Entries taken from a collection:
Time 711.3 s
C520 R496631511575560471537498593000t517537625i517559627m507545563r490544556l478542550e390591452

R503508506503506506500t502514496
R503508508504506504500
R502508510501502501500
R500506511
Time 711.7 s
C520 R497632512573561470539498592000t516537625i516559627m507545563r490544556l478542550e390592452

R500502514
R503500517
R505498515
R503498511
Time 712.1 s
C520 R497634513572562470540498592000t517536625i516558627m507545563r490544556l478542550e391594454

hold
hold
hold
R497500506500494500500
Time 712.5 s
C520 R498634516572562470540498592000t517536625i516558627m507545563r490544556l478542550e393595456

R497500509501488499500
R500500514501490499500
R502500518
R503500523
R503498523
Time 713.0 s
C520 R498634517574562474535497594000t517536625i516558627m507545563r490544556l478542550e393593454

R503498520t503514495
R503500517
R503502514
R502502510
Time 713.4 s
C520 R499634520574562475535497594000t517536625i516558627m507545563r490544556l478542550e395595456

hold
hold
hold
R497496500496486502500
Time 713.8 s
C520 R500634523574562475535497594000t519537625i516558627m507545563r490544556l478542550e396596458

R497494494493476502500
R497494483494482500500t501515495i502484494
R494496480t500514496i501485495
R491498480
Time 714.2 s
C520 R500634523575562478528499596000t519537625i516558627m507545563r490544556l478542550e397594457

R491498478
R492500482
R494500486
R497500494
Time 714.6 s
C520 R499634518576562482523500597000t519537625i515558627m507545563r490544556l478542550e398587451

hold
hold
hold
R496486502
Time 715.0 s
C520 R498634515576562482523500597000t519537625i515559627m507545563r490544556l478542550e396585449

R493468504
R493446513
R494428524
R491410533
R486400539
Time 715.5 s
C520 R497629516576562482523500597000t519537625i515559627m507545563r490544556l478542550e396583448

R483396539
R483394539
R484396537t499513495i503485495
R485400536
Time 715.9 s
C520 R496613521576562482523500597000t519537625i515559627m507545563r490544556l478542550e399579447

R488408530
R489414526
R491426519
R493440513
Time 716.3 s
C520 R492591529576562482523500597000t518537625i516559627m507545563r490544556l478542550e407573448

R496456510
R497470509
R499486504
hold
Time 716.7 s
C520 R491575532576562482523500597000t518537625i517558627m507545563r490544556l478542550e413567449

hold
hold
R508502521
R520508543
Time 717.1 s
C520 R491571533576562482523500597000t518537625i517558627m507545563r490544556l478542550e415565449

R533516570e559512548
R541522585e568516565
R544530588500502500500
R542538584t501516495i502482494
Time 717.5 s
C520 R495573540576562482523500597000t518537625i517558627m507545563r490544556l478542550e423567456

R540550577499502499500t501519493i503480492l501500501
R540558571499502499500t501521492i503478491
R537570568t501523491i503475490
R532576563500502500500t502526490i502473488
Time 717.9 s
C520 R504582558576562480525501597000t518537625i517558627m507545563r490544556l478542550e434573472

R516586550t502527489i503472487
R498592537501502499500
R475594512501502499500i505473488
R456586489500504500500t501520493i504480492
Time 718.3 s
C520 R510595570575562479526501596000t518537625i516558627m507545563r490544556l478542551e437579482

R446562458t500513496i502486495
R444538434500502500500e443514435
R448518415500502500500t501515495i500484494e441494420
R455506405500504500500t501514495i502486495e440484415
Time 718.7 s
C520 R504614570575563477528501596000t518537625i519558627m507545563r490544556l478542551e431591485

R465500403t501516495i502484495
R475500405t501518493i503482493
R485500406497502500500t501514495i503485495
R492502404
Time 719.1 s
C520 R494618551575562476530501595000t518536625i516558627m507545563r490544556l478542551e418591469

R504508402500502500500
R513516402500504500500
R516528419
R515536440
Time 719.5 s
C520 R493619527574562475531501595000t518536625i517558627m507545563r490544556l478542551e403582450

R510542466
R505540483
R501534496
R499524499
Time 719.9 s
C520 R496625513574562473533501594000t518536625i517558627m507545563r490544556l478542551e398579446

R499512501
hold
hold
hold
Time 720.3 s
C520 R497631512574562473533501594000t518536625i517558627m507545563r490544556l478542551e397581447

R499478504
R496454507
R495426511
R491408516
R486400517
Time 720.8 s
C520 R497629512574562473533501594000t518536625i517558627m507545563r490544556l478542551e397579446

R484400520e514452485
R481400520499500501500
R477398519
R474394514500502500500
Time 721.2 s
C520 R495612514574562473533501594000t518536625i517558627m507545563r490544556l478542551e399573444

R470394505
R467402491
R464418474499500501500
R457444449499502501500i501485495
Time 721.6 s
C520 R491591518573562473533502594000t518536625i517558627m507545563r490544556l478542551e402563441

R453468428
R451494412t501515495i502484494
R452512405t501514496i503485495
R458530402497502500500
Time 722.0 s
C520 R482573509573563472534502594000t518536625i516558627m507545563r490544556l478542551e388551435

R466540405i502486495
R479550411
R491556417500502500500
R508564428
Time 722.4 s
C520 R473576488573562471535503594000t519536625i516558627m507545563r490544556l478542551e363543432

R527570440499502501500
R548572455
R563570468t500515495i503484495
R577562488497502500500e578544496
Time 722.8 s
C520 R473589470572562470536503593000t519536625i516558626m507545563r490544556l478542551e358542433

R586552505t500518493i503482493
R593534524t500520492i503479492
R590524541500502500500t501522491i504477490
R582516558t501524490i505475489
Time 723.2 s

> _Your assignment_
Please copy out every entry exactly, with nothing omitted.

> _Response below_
Time 711.3 s
C520 R496631511575560471537498593000t517537625i517559627m507545563r490544556l478542550e390591452

R503508506503506506500t502514496
R503508508504506504500
R502508510501502501500
R500506511
Time 711.7 s
C520 R497632512573561470539498592000t516537625i516559627m507545563r490544556l478542550e390592452

R500502514
R503500517
R505498515
R503498511
Time 712.1 s
C520 R497634513572562470540498592000t517536625i516558627m507545563r490544556l478542550e391594454

hold
hold
hold
R497500506500494500500
Time 712.5 s
C520 R498634516572562470540498592000t517536625i516558627m507545563r490544556l478542550e393595456

R497500509501488499500
R500500514501490499500
R502500518
R503500523
R503498523
Time 713.0 s
C520 R498634517574562474535497594000t517536625i516558627m507545563r490544556l478542550e393593454

R503498520t503514495
R503500517
R503502514
R502502510
Time 713.4 s
C520 R499634520574562475535497594000t517536625i516558627m507545563r490544556l478542550e395595456

hold
hold
hold
R497496500496486502500
Time 713.8 s
C520 R500634523574562475535497594000t519537625i516558627m507545563r490544556l478542550e396596458

R497494494493476502500
R497494483494482500500t501515495i502484494
R494496480t500514496i501485495
R491498480
Time 714.2 s
C520 R500634523575562478528499596000t519537625i516558627m507545563r490544556l478542550e397594457

R491498478
R492500482
R494500486
R497500494
Time 714.6 s
C520 R499634518576562482523500597000t519537625i515558627m507545563r490544556l478542550e398587451

hold
hold
hold
R496486502
Time 715.0 s
C520 R498634515576562482523500597000t519537625i515559627m507545563r490544556l478542550e396585449

R493468504
R493446513
R494428524
R491410533
R486400539
Time 715.5 s
C520 R497629516576562482523500597000t519537625i515559627m507545563r490544556l478542550e396583448

R483396539
R483394539
R484396537t499513495i503485495
R485400536
Time 715.9 s
C520 R496613521576562482523500597000t519537625i515559627m507545563r490544556l478542550e399579447

R488408530
R489414526
R491426519
R493440513
Time 716.3 s
C520 R492591529576562482523500597000t518537625i516559627m507545563r490544556l478542550e407573448

R496456510
R497470509
R499486504
hold
Time 716.7 s
C520 R491575532576562482523500597000t518537625i517558627m507545563r490544556l478542550e413567449

hold
hold
R508502521
R520508543
Time 717.1 s
C520 R491571533576562482523500597000t518537625i517558627m507545563r490544556l478542550e415565449

R533516570e559512548
R541522585e568516565
R544530588500502500500
R542538584t501516495i502482494
Time 717.5 s
C520 R495573540576562482523500597000t518537625i517558627m507545563r490544556l478542550e423567456

R540550577499502499500t501519493i503480492l501500501
R540558571499502499500t501521492i503478491
R537570568t501523491i503475490
R532576563500502500500t502526490i502473488
Time 717.9 s
C520 R504582558576562480525501597000t518537625i517558627m507545563r490544556l478542550e434573472

R516586550t502527489i503472487
R498592537501502499500
R475594512501502499500i505473488
R456586489500504500500t501520493i504480492
Time 718.3 s
C520 R510595570575562479526501596000t518537625i516558627m507545563r490544556l478542551e437579482

R446562458t500513496i502486495
R444538434500502500500e443514435
R448518415500502500500t501515495i500484494e441494420
R455506405500504500500t501514495i502486495e440484415
Time 718.7 s
C520 R504614570575563477528501596000t518537625i519558627m507545563r490544556l478542551e431591485

R465500403t501516495i502484495
R475500405t501518493i503482493
R485500406497502500500t501514495i503485495
R492502404
Time 719.1 s
C520 R494618551575562476530501595000t518536625i516558627m507545563r490544556l478542551e418591469

R504508402500502500500
R513516402500504500500
R516528419
R515536440
Time 719.5 s
C520 R493619527574562475531501595000t518536625i517558627m507545563r490544556l478542551e403582450

R510542466
R505540483
R501534496
R499524499
Time 719.9 s
C520 R496625513574562473533501594000t518536625i517558627m507545563r490544556l478542551e398579446

R499512501
hold
hold
hold
Time 720.3 s
C520 R497631512574562473533501594000t518536625i517558627m507545563r490544556l478542551e397581447

R499478504
R496454507
R495426511
R491408516
R486400517
Time 720.8 s
C520 R497629512574562473533501594000t518536625i517558627m507545563r490544556l478542551e397579446

R484400520e514452485
R481400520499500501500
R477398519
R474394514500502500500
Time 721.2 s
C520 R495612514574562473533501594000t518536625i517558627m507545563r490544556l478542551e399573444

R470394505
R467402491
R464418474499500501500
R457444449499502501500i501485495
Time 721.6 s
C520 R491591518573562473533502594000t518536625i517558627m507545563r490544556l478542551e402563441

R453468428
R451494412t501515495i502484494
R452512405t501514496i503485495
R458530402497502500500
Time 722.0 s
C520 R482573509573563472534502594000t518536625i516558627m507545563r490544556l478542551e388551435

R466540405i502486495
R479550411
R491556417500502500500
R508564428
Time 722.4 s
C520 R473576488573562471535503594000t519536625i516558627m507545563r490544556l478542551e363543432

R527570440499502501500
R548572455
R563570468t500515495i503484495
R577562488497502500500e578544496
Time 722.8 s
C520 R473589470572562470536503593000t519536625i516558626m507545563r490544556l478542551e358542433

R586552505t500518493i503482493
R593534524t500520492i503479492
R590524541500502500500t501522491i504477490
R582516558t501524490i505475489
Time 723.2 s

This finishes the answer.